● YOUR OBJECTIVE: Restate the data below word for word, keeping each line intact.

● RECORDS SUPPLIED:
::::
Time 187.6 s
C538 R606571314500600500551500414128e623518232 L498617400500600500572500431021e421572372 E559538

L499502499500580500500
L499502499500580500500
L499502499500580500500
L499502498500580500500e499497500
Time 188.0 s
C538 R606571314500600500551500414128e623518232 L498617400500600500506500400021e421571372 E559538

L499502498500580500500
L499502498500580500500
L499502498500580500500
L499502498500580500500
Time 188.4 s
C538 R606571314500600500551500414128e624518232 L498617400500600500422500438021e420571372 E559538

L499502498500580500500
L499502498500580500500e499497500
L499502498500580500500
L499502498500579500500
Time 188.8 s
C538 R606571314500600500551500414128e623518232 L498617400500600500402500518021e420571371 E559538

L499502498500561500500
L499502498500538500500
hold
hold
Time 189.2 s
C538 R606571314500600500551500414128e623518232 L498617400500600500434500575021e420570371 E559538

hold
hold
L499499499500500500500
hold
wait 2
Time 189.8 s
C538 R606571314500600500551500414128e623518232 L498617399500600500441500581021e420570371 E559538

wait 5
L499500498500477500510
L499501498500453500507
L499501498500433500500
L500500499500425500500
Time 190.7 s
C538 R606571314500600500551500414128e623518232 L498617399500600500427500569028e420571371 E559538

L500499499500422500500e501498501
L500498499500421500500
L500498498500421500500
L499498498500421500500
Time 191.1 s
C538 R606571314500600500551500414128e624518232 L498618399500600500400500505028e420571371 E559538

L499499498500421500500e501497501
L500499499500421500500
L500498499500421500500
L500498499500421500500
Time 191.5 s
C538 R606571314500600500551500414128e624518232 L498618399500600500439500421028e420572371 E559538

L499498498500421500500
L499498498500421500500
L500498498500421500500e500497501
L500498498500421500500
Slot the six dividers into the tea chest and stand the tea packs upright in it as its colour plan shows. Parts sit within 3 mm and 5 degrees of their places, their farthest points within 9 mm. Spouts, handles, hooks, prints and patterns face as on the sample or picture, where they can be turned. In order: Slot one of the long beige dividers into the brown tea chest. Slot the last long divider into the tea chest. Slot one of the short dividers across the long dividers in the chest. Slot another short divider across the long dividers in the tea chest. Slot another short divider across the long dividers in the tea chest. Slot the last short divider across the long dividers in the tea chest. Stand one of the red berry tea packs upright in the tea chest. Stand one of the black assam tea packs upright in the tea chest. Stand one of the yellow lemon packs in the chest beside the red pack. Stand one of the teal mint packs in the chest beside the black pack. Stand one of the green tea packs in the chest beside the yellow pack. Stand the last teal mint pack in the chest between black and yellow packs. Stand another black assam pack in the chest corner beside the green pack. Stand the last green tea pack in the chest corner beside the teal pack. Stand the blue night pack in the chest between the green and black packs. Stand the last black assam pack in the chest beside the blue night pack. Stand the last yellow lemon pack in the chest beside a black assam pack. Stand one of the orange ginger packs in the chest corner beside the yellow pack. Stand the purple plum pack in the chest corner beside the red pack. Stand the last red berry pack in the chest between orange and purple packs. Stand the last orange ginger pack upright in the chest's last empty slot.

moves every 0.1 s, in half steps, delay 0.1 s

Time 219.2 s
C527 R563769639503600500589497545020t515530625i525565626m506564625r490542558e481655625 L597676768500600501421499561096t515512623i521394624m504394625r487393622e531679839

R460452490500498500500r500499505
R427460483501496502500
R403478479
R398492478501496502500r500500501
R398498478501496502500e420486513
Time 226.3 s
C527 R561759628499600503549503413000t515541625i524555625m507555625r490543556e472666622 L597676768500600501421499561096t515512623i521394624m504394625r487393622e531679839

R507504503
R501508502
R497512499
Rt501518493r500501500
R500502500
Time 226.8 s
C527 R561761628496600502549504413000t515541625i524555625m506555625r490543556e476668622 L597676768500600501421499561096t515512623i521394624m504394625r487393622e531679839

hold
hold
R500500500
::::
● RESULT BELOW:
Time 187.6 s
C538 R606571314500600500551500414128e623518232 L498617400500600500572500431021e421572372 E559538

L499502499500580500500
L499502499500580500500
L499502499500580500500
L499502498500580500500e499497500
Time 188.0 s
C538 R606571314500600500551500414128e623518232 L498617400500600500506500400021e421571372 E559538

L499502498500580500500
L499502498500580500500
L499502498500580500500
L499502498500580500500
Time 188.4 s
C538 R606571314500600500551500414128e624518232 L498617400500600500422500438021e420571372 E559538

L499502498500580500500
L499502498500580500500e499497500
L499502498500580500500
L499502498500579500500
Time 188.8 s
C538 R606571314500600500551500414128e623518232 L498617400500600500402500518021e420571371 E559538

L499502498500561500500
L499502498500538500500
hold
hold
Time 189.2 s
C538 R606571314500600500551500414128e623518232 L498617400500600500434500575021e420570371 E559538

hold
hold
L499499499500500500500
hold
wait 2
Time 189.8 s
C538 R606571314500600500551500414128e623518232 L498617399500600500441500581021e420570371 E559538

wait 5
L499500498500477500510
L499501498500453500507
L499501498500433500500
L500500499500425500500
Time 190.7 s
C538 R606571314500600500551500414128e623518232 L498617399500600500427500569028e420571371 E559538

L500499499500422500500e501498501
L500498499500421500500
L500498498500421500500
L499498498500421500500
Time 191.1 s
C538 R606571314500600500551500414128e624518232 L498618399500600500400500505028e420571371 E559538

L499499498500421500500e501497501
L500499499500421500500
L500498499500421500500
L500498499500421500500
Time 191.5 s
C538 R606571314500600500551500414128e624518232 L498618399500600500439500421028e420572371 E559538

L499498498500421500500
L499498498500421500500
L500498498500421500500e500497501
L500498498500421500500
Slot the six dividers into the tea chest and stand the tea packs upright in it as its colour plan shows. Parts sit within 3 mm and 5 degrees of their places, their farthest points within 9 mm. Spouts, handles, hooks, prints and patterns face as on the sample or picture, where they can be turned. In order: Slot one of the long beige dividers into the brown tea chest. Slot the last long divider into the tea chest. Slot one of the short dividers across the long dividers in the chest. Slot another short divider across the long dividers in the tea chest. Slot another short divider across the long dividers in the tea chest. Slot the last short divider across the long dividers in the tea chest. Stand one of the red berry tea packs upright in the tea chest. Stand one of the black assam tea packs upright in the tea chest. Stand one of the yellow lemon packs in the chest beside the red pack. Stand one of the teal mint packs in the chest beside the black pack. Stand one of the green tea packs in the chest beside the yellow pack. Stand the last teal mint pack in the chest between black and yellow packs. Stand another black assam pack in the chest corner beside the green pack. Stand the last green tea pack in the chest corner beside the teal pack. Stand the blue night pack in the chest between the green and black packs. Stand the last black assam pack in the chest beside the blue night pack. Stand the last yellow lemon pack in the chest beside a black assam pack. Stand one of the orange ginger packs in the chest corner beside the yellow pack. Stand the purple plum pack in the chest corner beside the red pack. Stand the last red berry pack in the chest between orange and purple packs. Stand the last orange ginger pack upright in the chest's last empty slot.

moves every 0.1 s, in half steps, delay 0.1 s

Time 219.2 s
C527 R563769639503600500589497545020t515530625i525565626m506564625r490542558e481655625 L597676768500600501421499561096t515512623i521394624m504394625r487393622e531679839

R460452490500498500500r500499505
R427460483501496502500
R403478479
R398492478501496502500r500500501
R398498478501496502500e420486513
Time 226.3 s
C527 R561759628499600503549503413000t515541625i524555625m507555625r490543556e472666622 L597676768500600501421499561096t515512623i521394624m504394625r487393622e531679839

R507504503
R501508502
R497512499
Rt501518493r500501500
R500502500
Time 226.8 s
C527 R561761628496600502549504413000t515541625i524555625m506555625r490543556e476668622 L597676768500600501421499561096t515512623i521394624m504394625r487393622e531679839

hold
hold
R500500500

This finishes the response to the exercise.